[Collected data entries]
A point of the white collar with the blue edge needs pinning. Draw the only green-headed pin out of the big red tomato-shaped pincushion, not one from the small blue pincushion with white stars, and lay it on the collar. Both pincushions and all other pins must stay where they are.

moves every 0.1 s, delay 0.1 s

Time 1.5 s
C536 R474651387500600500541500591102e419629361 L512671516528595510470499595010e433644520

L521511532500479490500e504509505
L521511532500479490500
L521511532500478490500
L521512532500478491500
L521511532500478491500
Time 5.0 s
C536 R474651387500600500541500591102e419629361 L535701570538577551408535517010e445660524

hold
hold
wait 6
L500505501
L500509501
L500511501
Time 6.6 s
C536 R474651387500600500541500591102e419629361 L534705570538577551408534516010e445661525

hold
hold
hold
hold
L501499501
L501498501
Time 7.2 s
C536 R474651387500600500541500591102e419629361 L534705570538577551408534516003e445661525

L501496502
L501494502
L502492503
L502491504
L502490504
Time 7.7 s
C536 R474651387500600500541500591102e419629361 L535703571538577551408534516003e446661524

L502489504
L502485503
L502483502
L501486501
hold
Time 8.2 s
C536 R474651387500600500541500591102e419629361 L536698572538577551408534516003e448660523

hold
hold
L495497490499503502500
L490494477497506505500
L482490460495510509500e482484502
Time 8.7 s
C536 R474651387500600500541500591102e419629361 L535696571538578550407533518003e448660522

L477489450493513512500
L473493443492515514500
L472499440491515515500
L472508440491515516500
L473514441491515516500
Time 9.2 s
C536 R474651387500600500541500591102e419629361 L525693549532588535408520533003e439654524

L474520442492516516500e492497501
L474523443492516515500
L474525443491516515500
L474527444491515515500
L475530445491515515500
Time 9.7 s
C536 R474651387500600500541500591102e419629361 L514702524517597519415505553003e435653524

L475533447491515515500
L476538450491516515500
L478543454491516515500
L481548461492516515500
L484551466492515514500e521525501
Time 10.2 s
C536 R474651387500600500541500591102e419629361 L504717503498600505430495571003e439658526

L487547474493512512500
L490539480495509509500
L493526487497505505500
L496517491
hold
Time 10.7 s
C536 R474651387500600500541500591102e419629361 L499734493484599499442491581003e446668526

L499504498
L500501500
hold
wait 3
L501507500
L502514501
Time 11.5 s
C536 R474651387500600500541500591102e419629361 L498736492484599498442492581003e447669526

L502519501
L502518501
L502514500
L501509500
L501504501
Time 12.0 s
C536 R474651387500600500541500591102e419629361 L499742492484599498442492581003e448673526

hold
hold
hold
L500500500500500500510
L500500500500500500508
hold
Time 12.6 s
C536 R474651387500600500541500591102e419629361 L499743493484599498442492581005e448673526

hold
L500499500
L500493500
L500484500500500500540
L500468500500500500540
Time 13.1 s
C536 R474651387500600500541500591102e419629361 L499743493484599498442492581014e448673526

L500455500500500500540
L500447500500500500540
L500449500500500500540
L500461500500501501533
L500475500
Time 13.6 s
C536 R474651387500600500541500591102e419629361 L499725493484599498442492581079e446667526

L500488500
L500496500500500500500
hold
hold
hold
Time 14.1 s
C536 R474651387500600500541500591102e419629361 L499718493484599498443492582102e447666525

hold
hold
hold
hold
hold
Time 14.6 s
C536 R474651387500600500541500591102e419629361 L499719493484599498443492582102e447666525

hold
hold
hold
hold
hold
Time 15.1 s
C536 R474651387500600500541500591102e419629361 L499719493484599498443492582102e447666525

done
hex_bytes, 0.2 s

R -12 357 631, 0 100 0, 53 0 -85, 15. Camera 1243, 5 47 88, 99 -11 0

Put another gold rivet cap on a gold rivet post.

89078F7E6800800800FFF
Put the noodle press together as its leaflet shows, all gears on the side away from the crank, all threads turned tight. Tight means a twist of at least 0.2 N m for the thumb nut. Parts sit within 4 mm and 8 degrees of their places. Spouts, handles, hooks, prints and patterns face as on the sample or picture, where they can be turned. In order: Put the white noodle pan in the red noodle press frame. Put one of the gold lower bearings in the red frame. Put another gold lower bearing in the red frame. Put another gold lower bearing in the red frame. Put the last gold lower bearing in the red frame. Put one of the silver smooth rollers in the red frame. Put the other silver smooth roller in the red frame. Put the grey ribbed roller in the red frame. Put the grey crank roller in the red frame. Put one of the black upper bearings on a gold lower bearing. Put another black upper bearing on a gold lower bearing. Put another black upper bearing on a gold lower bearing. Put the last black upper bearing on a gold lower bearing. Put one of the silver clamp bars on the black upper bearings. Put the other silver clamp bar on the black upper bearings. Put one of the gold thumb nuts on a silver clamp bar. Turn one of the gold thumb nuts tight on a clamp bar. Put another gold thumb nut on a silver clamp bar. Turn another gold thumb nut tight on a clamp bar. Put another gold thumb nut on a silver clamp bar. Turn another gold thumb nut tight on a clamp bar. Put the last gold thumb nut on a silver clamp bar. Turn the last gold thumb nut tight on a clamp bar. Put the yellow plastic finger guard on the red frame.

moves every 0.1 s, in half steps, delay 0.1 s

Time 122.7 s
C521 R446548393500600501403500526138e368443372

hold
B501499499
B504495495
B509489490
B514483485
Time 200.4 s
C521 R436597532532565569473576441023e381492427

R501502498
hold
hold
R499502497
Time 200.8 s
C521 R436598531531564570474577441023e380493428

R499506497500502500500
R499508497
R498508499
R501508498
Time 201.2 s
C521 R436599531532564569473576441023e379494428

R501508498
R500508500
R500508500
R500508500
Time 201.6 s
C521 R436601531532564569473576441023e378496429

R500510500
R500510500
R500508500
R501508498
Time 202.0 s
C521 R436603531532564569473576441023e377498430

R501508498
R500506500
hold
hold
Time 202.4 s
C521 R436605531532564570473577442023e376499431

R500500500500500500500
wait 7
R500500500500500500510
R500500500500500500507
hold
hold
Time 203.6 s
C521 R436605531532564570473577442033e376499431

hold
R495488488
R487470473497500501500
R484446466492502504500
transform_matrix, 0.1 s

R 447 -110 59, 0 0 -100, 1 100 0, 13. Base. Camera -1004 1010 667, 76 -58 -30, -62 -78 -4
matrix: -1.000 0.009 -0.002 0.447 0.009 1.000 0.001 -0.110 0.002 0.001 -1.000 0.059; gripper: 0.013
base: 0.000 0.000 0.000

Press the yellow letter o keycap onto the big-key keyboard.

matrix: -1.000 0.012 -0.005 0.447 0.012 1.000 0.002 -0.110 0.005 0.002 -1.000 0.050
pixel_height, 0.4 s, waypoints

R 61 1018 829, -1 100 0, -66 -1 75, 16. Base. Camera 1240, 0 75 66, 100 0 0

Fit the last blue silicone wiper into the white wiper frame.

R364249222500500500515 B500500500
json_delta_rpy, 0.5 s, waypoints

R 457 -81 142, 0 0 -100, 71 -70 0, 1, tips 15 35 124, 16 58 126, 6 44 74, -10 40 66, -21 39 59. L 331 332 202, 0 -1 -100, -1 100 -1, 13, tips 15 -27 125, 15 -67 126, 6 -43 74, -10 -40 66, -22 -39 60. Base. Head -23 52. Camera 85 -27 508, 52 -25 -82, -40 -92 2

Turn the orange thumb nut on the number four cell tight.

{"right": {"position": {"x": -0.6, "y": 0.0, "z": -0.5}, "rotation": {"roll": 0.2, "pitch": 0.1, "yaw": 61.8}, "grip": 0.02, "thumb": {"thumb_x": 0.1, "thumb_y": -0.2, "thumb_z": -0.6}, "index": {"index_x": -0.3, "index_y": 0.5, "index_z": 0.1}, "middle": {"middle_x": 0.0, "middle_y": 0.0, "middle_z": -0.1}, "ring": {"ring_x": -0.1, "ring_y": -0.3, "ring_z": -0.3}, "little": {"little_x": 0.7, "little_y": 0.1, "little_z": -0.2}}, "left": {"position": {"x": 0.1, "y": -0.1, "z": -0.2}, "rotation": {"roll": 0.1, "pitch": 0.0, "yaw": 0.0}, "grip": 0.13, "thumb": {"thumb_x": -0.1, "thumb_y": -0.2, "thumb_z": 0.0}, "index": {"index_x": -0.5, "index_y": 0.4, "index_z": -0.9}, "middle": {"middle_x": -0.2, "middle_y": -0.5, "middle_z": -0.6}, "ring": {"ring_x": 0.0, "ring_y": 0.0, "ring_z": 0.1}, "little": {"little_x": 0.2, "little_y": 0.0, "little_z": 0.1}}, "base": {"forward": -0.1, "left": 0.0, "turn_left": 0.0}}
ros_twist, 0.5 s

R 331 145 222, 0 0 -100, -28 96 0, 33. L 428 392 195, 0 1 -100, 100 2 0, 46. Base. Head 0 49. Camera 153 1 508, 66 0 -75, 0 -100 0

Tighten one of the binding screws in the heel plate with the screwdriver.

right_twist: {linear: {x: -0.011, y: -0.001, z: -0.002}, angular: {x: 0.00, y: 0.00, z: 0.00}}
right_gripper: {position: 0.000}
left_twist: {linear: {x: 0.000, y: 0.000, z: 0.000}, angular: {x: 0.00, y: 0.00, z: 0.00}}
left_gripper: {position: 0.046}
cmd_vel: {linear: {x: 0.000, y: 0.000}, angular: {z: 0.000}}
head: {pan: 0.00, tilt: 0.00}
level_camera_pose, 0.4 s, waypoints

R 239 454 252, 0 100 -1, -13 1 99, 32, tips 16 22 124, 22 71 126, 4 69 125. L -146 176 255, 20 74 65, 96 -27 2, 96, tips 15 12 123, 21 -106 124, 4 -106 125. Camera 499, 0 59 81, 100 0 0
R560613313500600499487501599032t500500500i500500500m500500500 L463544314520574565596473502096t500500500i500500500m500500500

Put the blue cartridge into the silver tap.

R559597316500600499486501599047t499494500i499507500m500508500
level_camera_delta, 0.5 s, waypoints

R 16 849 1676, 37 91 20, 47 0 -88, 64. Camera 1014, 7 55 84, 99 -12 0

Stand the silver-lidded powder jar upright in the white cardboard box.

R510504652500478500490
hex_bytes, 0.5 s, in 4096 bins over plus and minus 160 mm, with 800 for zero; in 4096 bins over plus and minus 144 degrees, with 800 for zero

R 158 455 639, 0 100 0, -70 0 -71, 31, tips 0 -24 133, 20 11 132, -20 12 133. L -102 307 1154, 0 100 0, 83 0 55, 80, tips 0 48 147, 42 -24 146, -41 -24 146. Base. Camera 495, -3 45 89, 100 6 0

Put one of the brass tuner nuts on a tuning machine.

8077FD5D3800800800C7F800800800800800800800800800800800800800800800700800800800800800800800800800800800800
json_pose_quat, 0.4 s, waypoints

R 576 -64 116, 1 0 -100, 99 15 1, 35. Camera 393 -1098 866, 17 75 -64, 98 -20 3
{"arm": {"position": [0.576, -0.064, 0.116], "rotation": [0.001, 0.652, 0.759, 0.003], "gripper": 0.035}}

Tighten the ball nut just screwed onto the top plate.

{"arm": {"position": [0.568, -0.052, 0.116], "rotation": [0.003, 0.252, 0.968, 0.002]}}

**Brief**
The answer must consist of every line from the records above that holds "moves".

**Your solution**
moves every 0.1 s, delay 0.1 s
moves every 0.1 s, in half steps, delay 0.1 s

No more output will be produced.